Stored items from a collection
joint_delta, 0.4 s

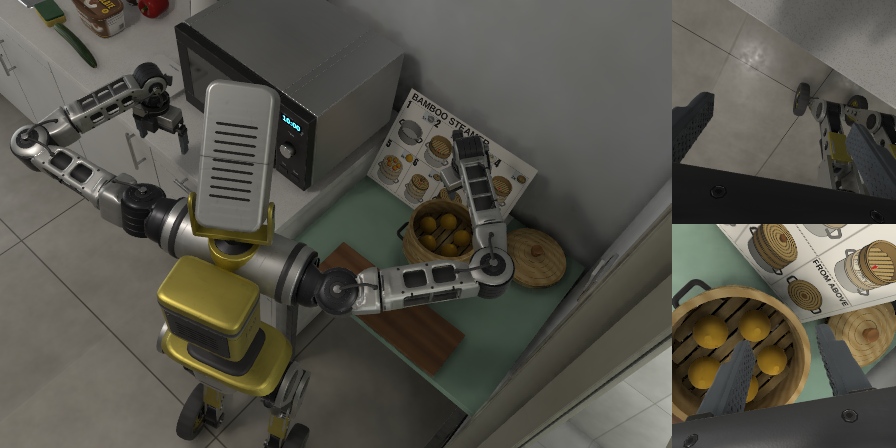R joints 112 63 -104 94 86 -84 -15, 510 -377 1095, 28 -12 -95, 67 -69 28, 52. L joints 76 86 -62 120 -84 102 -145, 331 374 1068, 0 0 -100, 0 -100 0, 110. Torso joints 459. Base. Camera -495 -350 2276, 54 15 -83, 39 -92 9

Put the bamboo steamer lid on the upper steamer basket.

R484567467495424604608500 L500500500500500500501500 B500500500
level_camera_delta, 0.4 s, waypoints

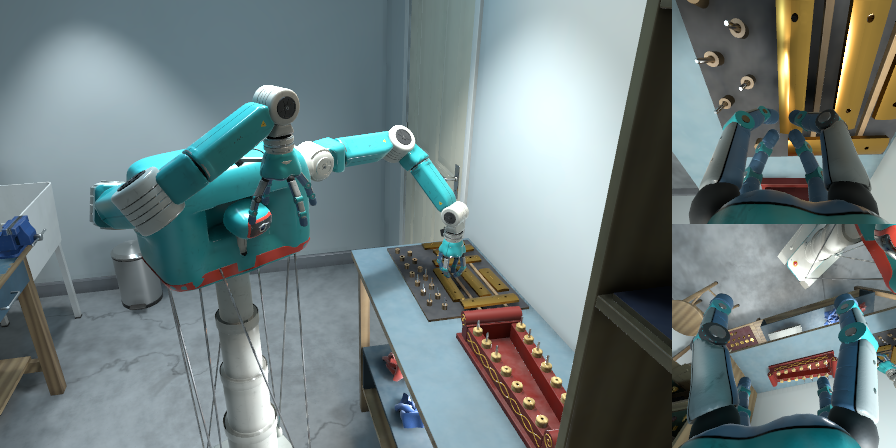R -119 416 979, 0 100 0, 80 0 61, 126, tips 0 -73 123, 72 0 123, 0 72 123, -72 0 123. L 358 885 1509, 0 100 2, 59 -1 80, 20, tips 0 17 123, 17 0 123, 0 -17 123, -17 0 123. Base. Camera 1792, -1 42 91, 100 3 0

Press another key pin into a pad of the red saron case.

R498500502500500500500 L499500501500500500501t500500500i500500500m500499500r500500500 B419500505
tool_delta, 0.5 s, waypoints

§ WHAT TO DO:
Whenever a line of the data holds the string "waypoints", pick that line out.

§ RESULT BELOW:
level_camera_delta, 0.4 s, waypoints
tool_delta, 0.5 s, waypoints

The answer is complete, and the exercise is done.